WT bone marrow does not reconstitute disease in TNFR1-null animals. EAE was passively induced into bone marrow chimeras. A: TNFR1-null bone marrow in lethally irradiated WT (n = 9, ▴), or TNFR1-null (n = 9, ▪) mice. B: TNFR1-null bone marrow in lethally irradiated WT (n = 9, ▴), or TNFR1-null (n = 9, ▪). Th1-skewed Thy1.1 WT CD4⁺ MOG-specific T cells (1 × 10⁷) were injected intravenously 6 to 8 weeks after bone marrow transplantation. Clinical signs of disease were monitored daily and graded on a scale of 0 to 5 as described previously.

Figure 3

Time course of relative mRNA levels of MCP-1 (A) and MIP-2 (B) in the spinal cord of WT and TNFR1-null mice. Th1-skewed Thy1.1 WT CD4⁺ MOG-specific T cells (5 × 10⁶) or PBS were injected intravenously into sublethally irradiated (450 R) 6- to 8-week-old Thy1.2 B6 WT and TNFR1-null recipients. On days 1, 3, 5, 7, 10, and 12 after transfer, total RNA was isolated from spinal cords and mRNA transcripts were analyzed by quantitative real-time RT-PCR. All samples were normalized to HPRT.

Figure 4

CXCL2 is produced by astrocytes and vascular endothelium of the CNS as well as CD11b⁺ cells from the inflammatory infiltrate early in the disease course.
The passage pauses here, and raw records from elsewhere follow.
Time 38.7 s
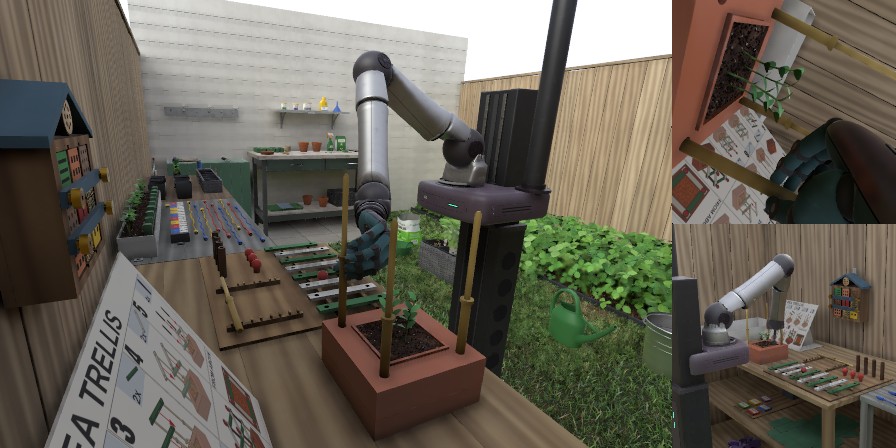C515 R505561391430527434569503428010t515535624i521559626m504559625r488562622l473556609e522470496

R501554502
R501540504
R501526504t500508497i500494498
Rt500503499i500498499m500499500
In situ hybridization analysis of spinal cord sections of irradiated WT (a, b, and d) and TNFR1-null (c) mice 6 days after transfer of 5 × 10⁶ Thy 1.1 cells using digoxigenin-labeled anti-sense (a–c) and sense (d) riboprobes. Clinical scores of animals are shown in parentheses. Immunohistochemical analyses of CXCL2 (red) expression within CD11b- (green) (f), GFAP- (green) (g), and PECAM-expressing cells (green) (h). Nuclei have been counterstained with DAPI. Arrowheads: Co-localization (yellow) of CXCL2- and CD11b- (f), GFAP- (g), and PECAM- (h) positive cells. Arrows: MIP-2-negative, PECAM-positive endothelium. e: Control IgG does not demonstrate any specific staining. Analyses performed on sections from six animals, n = three mice per group. Original magnifications, ×350.

Figure 5

Recruitment of peripheral GR1⁺ cells to the CNS is blocked in TNFR1-null mice. Th1-skewed Thy1.1 WT CD4⁺ MOG-specific T cells (5 × 10⁶) were injected intravenously into sublethally irradiated (450 R) 6- to 8-week-old Thy1.2 B6 WT and TNFR1-null recipients. Frozen sections of lumbar-sacral spinal cord from day 6 WT, CS = 1.5 (A), and day 6 TNFR1-null, CS = 0 (B) were immunostained for GR-1 (green) and counterstained with DAPI (blue). C and D: H&E section of lumbar-sacral spinal cord from day 7 WT, CS = 1, shows a focus of inflammatory infiltrate (arrowhead) invading the parenchyma, which contains many neutrophils (arrows). Original magnifications: ×65 (A–C); and ×260 (D).